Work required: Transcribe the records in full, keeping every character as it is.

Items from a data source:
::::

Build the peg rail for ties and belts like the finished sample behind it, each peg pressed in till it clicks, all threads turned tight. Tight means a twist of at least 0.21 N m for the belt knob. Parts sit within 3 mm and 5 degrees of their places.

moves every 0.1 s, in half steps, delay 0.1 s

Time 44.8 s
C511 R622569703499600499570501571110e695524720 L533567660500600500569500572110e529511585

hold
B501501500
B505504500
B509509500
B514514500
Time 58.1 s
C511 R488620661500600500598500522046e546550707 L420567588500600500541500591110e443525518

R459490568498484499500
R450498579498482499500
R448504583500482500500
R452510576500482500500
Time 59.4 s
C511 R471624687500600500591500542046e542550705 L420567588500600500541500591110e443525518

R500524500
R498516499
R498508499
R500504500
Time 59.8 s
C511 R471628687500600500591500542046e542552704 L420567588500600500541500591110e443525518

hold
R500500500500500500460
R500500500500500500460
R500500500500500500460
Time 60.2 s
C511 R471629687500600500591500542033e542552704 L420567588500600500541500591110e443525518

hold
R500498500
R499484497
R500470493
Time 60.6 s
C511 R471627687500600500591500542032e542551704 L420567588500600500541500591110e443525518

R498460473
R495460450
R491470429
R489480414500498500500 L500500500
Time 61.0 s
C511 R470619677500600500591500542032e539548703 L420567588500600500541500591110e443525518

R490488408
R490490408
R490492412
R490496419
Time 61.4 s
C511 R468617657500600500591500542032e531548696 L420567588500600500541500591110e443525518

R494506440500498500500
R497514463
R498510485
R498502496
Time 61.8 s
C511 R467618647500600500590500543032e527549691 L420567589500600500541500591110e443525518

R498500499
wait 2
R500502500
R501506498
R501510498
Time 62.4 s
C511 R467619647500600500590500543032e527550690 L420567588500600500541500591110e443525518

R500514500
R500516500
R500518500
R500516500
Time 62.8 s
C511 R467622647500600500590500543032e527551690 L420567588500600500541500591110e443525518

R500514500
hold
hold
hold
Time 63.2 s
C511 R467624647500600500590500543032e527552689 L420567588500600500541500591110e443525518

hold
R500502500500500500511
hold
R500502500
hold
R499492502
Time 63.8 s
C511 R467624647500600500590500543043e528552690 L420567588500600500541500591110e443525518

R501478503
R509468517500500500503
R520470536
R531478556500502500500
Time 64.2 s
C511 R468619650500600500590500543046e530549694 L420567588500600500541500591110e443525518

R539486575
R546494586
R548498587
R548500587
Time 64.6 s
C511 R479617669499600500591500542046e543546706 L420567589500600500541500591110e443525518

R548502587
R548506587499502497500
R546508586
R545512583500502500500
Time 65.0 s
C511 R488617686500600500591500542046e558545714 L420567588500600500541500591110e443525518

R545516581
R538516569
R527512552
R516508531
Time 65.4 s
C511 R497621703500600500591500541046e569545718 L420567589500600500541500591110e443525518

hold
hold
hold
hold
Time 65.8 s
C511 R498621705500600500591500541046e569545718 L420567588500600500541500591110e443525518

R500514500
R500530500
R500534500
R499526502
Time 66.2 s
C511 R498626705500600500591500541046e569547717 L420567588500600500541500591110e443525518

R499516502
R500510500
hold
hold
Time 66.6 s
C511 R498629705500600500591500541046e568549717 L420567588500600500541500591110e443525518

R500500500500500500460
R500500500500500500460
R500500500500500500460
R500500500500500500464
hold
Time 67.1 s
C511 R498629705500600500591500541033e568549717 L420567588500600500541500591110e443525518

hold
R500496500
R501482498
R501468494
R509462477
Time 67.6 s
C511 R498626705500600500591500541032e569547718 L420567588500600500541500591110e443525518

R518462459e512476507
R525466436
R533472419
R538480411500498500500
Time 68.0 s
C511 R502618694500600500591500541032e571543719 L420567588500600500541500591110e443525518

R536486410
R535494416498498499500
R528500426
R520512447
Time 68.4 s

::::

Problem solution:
Build the peg rail for ties and belts like the finished sample behind it, each peg pressed in till it clicks, all threads turned tight. Tight means a twist of at least 0.21 N m for the belt knob. Parts sit within 3 mm and 5 degrees of their places.

moves every 0.1 s, in half steps, delay 0.1 s

Time 44.8 s
C511 R622569703499600499570501571110e695524720 L533567660500600500569500572110e529511585

hold
B501501500
B505504500
B509509500
B514514500
Time 58.1 s
C511 R488620661500600500598500522046e546550707 L420567588500600500541500591110e443525518

R459490568498484499500
R450498579498482499500
R448504583500482500500
R452510576500482500500
Time 59.4 s
C511 R471624687500600500591500542046e542550705 L420567588500600500541500591110e443525518

R500524500
R498516499
R498508499
R500504500
Time 59.8 s
C511 R471628687500600500591500542046e542552704 L420567588500600500541500591110e443525518

hold
R500500500500500500460
R500500500500500500460
R500500500500500500460
Time 60.2 s
C511 R471629687500600500591500542033e542552704 L420567588500600500541500591110e443525518

hold
R500498500
R499484497
R500470493
Time 60.6 s
C511 R471627687500600500591500542032e542551704 L420567588500600500541500591110e443525518

R498460473
R495460450
R491470429
R489480414500498500500 L500500500
Time 61.0 s
C511 R470619677500600500591500542032e539548703 L420567588500600500541500591110e443525518

R490488408
R490490408
R490492412
R490496419
Time 61.4 s
C511 R468617657500600500591500542032e531548696 L420567588500600500541500591110e443525518

R494506440500498500500
R497514463
R498510485
R498502496
Time 61.8 s
C511 R467618647500600500590500543032e527549691 L420567589500600500541500591110e443525518

R498500499
wait 2
R500502500
R501506498
R501510498
Time 62.4 s
C511 R467619647500600500590500543032e527550690 L420567588500600500541500591110e443525518

R500514500
R500516500
R500518500
R500516500
Time 62.8 s
C511 R467622647500600500590500543032e527551690 L420567588500600500541500591110e443525518

R500514500
hold
hold
hold
Time 63.2 s
C511 R467624647500600500590500543032e527552689 L420567588500600500541500591110e443525518

hold
R500502500500500500511
hold
R500502500
hold
R499492502
Time 63.8 s
C511 R467624647500600500590500543043e528552690 L420567588500600500541500591110e443525518

R501478503
R509468517500500500503
R520470536
R531478556500502500500
Time 64.2 s
C511 R468619650500600500590500543046e530549694 L420567588500600500541500591110e443525518

R539486575
R546494586
R548498587
R548500587
Time 64.6 s
C511 R479617669499600500591500542046e543546706 L420567589500600500541500591110e443525518

R548502587
R548506587499502497500
R546508586
R545512583500502500500
Time 65.0 s
C511 R488617686500600500591500542046e558545714 L420567588500600500541500591110e443525518

R545516581
R538516569
R527512552
R516508531
Time 65.4 s
C511 R497621703500600500591500541046e569545718 L420567589500600500541500591110e443525518

hold
hold
hold
hold
Time 65.8 s
C511 R498621705500600500591500541046e569545718 L420567588500600500541500591110e443525518

R500514500
R500530500
R500534500
R499526502
Time 66.2 s
C511 R498626705500600500591500541046e569547717 L420567588500600500541500591110e443525518

R499516502
R500510500
hold
hold
Time 66.6 s
C511 R498629705500600500591500541046e568549717 L420567588500600500541500591110e443525518

R500500500500500500460
R500500500500500500460
R500500500500500500460
R500500500500500500464
hold
Time 67.1 s
C511 R498629705500600500591500541033e568549717 L420567588500600500541500591110e443525518

hold
R500496500
R501482498
R501468494
R509462477
Time 67.6 s
C511 R498626705500600500591500541032e569547718 L420567588500600500541500591110e443525518

R518462459e512476507
R525466436
R533472419
R538480411500498500500
Time 68.0 s
C511 R502618694500600500591500541032e571543719 L420567588500600500541500591110e443525518

R536486410
R535494416498498499500
R528500426
R520512447
Time 68.4 s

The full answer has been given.